Episcopal injunctions not infrequently animadvert against this irreverent treatment of the offices. At Catesby in 1442 Isabel Benet asserted that “divine service is chanted at so great speed that no pauses are made,” and at Carrow in 1526 several of the older nuns complained that the sisters sang and said the service more quickly than they ought, without due pauses. A strong injunction sent to Nuncoton in 1531 declares that the hours have been “doon with grete festinacon, haste and without deuocon, contrarye to the good manner and ordre of religion”[919]. Indeed so common was the fault that the Father of Evil was obliged to employ a special devil called Tittivillus, whose sole business it was to collect the dropped syllables and gabbled verses and carry them back to his master in a sack. One rhyme distinguishes carefully between the contents of his sack:
Hii sunt qui psalmos corrumpunt nequiter almos,
Dangler, cum jasper, lepar, galper quoque draggar,
Momeler, forskypper, forereynner, sic et overleper,
Fragmina verborum Tutivillus colligit horum[920].

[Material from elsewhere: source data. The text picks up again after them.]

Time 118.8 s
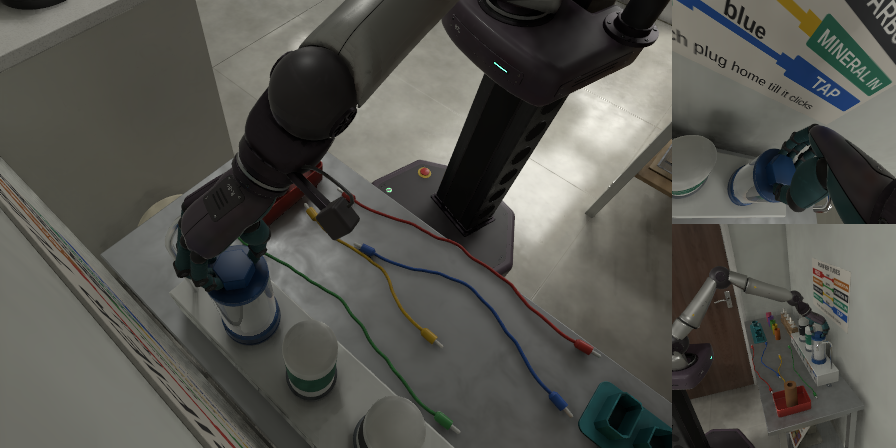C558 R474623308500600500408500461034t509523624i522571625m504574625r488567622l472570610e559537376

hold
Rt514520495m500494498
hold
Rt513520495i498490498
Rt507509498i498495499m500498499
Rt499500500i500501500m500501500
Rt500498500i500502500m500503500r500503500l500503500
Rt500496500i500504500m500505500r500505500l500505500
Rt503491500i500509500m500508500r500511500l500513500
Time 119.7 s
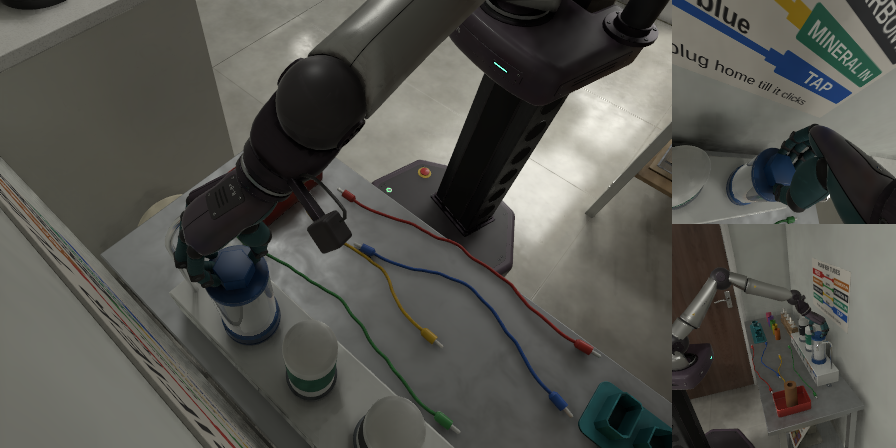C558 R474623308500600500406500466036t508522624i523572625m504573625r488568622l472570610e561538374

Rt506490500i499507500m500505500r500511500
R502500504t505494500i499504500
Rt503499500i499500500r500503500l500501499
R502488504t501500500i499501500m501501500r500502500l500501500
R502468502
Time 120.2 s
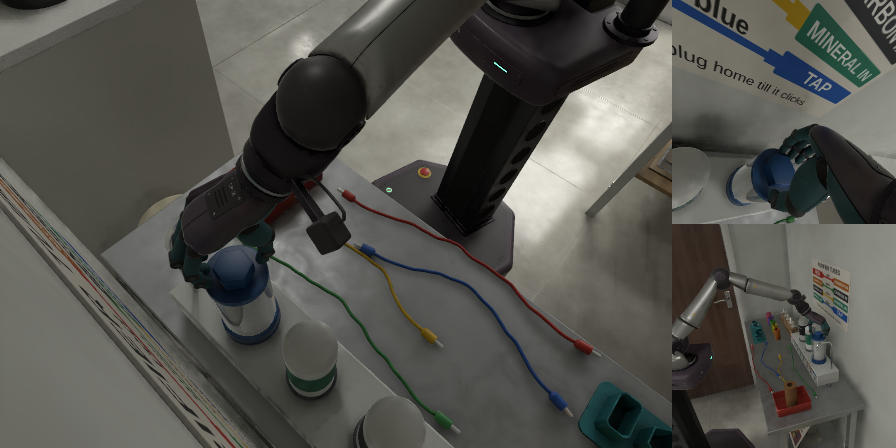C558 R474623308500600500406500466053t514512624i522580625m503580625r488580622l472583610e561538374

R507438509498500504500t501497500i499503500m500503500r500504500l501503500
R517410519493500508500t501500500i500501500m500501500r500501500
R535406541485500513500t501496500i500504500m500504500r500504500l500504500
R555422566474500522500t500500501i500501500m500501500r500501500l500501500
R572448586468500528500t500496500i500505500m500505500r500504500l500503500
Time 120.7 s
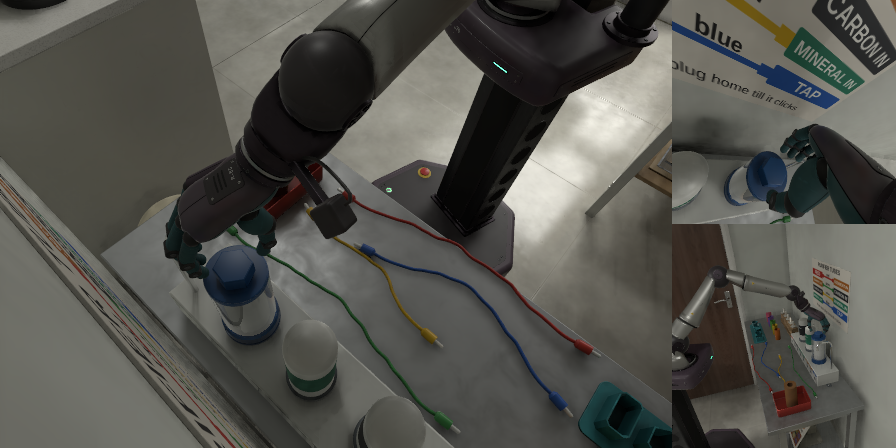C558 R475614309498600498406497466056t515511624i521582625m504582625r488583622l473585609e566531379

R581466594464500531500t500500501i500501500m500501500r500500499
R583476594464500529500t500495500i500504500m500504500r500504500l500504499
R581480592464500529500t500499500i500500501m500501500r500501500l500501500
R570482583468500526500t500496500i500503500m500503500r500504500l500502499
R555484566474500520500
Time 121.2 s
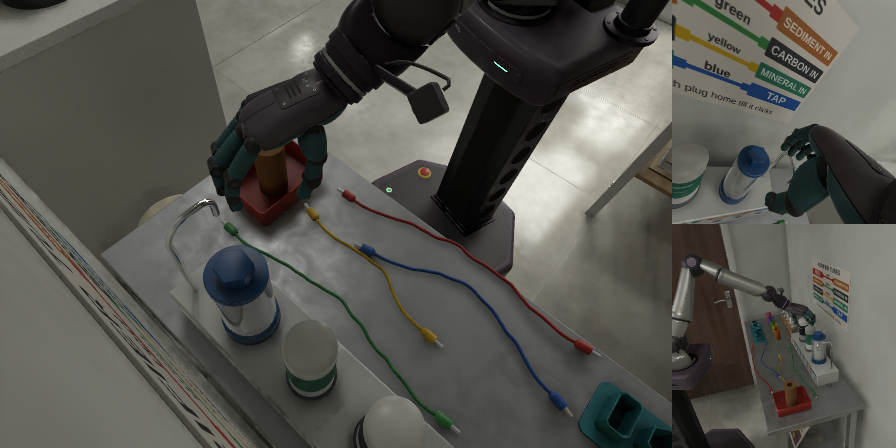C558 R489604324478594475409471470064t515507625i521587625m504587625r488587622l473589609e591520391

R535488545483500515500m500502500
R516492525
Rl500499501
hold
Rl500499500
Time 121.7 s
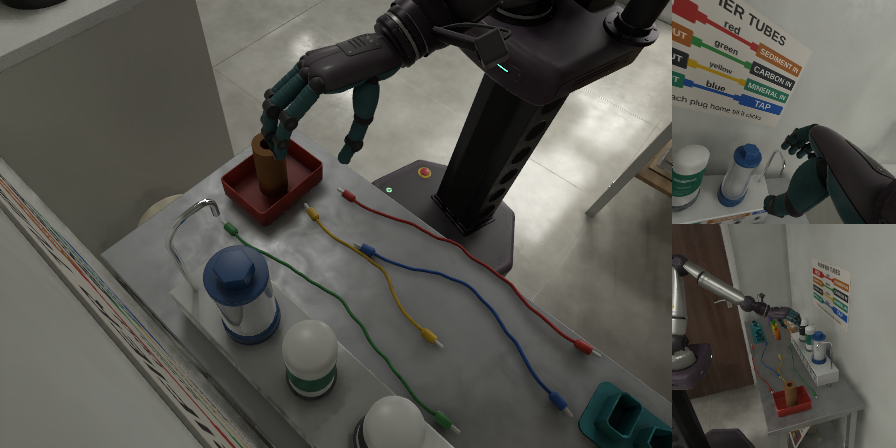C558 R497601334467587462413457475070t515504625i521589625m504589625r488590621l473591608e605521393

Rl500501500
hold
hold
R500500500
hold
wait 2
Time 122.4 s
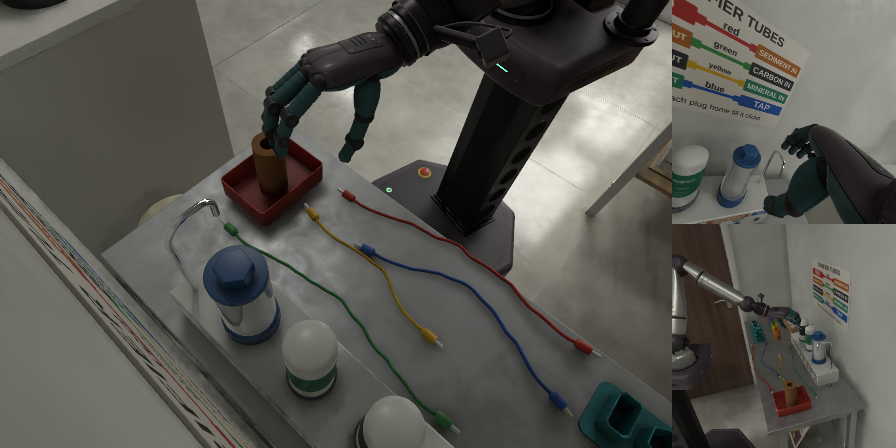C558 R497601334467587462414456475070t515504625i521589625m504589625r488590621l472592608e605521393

A holy Cistercian abbot once interviewed Tittivillus; this is the tale as the nuns of Syon read it in their Myroure of Oure Ladye:
We rede of an holy Abbot of the order of Cystreus that whyle he stode in the quyer at mattyns, he sawe a fende that had a longe and a greate poke hangynge about hys necke, and wente aboute the quyer from one to an other, and wayted bysely after all letters, and syllables, and wordes, and faylynges, that eny made; and them he gathered dylygently and putte them in hys poke. And when he came before the Abbot, waytynge yf oughte had escaped hym, that he myghte have gotten and put in hys bagge; the Abbot was astoned and aferde of the foulenes and mysshape of hym, and sayde vnto hym. What art thow; And he answered and sayd. I am a poure dyuel, and my name ys Tytyuyllus, and I do myne offyce that is commytted vnto me. And what is thyne offyce sayd the Abbot, he answeryd I muste eche day he sayde brynge my master a thousande pokes full of faylynges, and of neglygences in syllables and wordes, that ar done in youre order in redynge and in syngynge. And else I must be sore beten[921].